As highlighted in this review, there is still substantial uncertainty with regards to the predictive ability of EWS tools within the prehospital setting. Within ED settings, the meta-regression highlighted the possibility that the moderating factor of age may influence these tools' ability to predict short-term and long-term mortality. However, due to the limited number of studies within the prehospital setting, this valuable analysis was unable to take place. Therefore, future studies should aim to report and explore moderating factors in the long-term predictive ability of these tools within the prehospital setting, together with reassessing the tools identified in this review with the aim of assessing similar thresholds.
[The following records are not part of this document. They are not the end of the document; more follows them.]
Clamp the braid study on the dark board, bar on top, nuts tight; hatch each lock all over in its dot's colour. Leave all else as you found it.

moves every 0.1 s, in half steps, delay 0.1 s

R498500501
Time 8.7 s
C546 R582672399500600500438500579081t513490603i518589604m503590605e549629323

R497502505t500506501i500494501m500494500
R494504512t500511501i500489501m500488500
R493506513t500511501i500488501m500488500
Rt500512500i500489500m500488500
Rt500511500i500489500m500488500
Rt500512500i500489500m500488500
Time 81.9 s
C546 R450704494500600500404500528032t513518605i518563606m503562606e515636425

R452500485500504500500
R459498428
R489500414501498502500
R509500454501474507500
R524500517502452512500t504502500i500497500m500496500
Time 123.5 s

In evaluating long-term predictive capabilities in the prehospital setting, only the older NEWS tool could be assessed, highlighting the need for future research to scrutinise the newer NEWS2 for its long-term diagnostic predictive accuracy. Additionally, this review exclusively presented a combined measure of DOR, lacking the exploration of how the tool performs in terms of sensitivity and specificity. Therefore, future reviews should not only assess DOR, but also report both sensitivity and specificity, along with subsequent measurements to provide a comprehensive understanding of the tool's diagnostic performance.
This review found that the application and study of EWS scores within the ED is well documented, but only limited studies and evidence were found to assess their applicability in the prehospital setting. This finding, together with the results of the systematic review and particularly the meta-analysis, indicate that a degree of caution is necessary in drawing definitive conclusions regarding the use and reliability of EWS in the prehospital context. While future research may lead to further improvements and refinements to EWS for deterioration risk identification in patients presenting in the prehospital context, scores based on currently measured physiological parameters will need careful consideration regarding sensitivity and specificity, to ensure that clinical cut-offs and decision-making deliver real improvements over the current available EWS.